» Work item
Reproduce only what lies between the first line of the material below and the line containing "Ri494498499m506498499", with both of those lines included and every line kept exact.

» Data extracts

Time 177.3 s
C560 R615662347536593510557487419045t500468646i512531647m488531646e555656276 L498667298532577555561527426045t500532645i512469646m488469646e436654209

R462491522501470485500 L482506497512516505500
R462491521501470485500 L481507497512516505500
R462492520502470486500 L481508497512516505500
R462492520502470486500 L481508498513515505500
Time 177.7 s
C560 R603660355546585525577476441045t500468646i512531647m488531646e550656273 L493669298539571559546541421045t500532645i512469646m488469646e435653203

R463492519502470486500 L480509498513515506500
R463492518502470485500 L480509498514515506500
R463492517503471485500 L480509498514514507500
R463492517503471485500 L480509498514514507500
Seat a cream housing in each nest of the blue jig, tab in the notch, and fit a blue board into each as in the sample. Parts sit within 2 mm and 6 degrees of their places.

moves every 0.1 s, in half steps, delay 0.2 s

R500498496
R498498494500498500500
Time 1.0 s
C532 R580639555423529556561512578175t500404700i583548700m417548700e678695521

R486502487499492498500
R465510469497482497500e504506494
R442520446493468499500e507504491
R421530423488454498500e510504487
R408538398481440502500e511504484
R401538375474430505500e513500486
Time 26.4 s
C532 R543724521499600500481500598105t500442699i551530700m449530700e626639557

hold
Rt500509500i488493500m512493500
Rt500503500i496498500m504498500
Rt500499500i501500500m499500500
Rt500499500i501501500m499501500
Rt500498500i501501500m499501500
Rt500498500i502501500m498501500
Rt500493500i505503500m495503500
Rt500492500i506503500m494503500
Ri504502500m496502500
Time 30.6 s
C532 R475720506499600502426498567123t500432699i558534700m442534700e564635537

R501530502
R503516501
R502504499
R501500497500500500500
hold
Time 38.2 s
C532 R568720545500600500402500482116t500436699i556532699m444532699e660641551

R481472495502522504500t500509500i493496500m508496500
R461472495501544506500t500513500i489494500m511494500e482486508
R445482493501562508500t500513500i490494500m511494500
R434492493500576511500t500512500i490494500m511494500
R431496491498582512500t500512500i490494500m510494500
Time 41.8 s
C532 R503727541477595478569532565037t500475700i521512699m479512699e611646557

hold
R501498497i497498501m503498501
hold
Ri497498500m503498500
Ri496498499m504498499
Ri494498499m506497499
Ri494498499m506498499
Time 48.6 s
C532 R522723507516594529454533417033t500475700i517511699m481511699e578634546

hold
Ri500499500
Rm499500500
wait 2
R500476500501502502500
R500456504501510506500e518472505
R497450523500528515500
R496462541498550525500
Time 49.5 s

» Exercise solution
Time 177.3 s
C560 R615662347536593510557487419045t500468646i512531647m488531646e555656276 L498667298532577555561527426045t500532645i512469646m488469646e436654209

R462491522501470485500 L482506497512516505500
R462491521501470485500 L481507497512516505500
R462492520502470486500 L481508497512516505500
R462492520502470486500 L481508498513515505500
Time 177.7 s
C560 R603660355546585525577476441045t500468646i512531647m488531646e550656273 L493669298539571559546541421045t500532645i512469646m488469646e435653203

R463492519502470486500 L480509498513515506500
R463492518502470485500 L480509498514515506500
R463492517503471485500 L480509498514514507500
R463492517503471485500 L480509498514514507500
Seat a cream housing in each nest of the blue jig, tab in the notch, and fit a blue board into each as in the sample. Parts sit within 2 mm and 6 degrees of their places.

moves every 0.1 s, in half steps, delay 0.2 s

R500498496
R498498494500498500500
Time 1.0 s
C532 R580639555423529556561512578175t500404700i583548700m417548700e678695521

R486502487499492498500
R465510469497482497500e504506494
R442520446493468499500e507504491
R421530423488454498500e510504487
R408538398481440502500e511504484
R401538375474430505500e513500486
Time 26.4 s
C532 R543724521499600500481500598105t500442699i551530700m449530700e626639557

hold
Rt500509500i488493500m512493500
Rt500503500i496498500m504498500
Rt500499500i501500500m499500500
Rt500499500i501501500m499501500
Rt500498500i501501500m499501500
Rt500498500i502501500m498501500
Rt500493500i505503500m495503500
Rt500492500i506503500m494503500
Ri504502500m496502500
Time 30.6 s
C532 R475720506499600502426498567123t500432699i558534700m442534700e564635537

R501530502
R503516501
R502504499
R501500497500500500500
hold
Time 38.2 s
C532 R568720545500600500402500482116t500436699i556532699m444532699e660641551

R481472495502522504500t500509500i493496500m508496500
R461472495501544506500t500513500i489494500m511494500e482486508
R445482493501562508500t500513500i490494500m511494500
R434492493500576511500t500512500i490494500m511494500
R431496491498582512500t500512500i490494500m510494500
Time 41.8 s
C532 R503727541477595478569532565037t500475700i521512699m479512699e611646557

hold
R501498497i497498501m503498501
hold
Ri497498500m503498500
Ri496498499m504498499
Ri494498499m506497499
Ri494498499m506498499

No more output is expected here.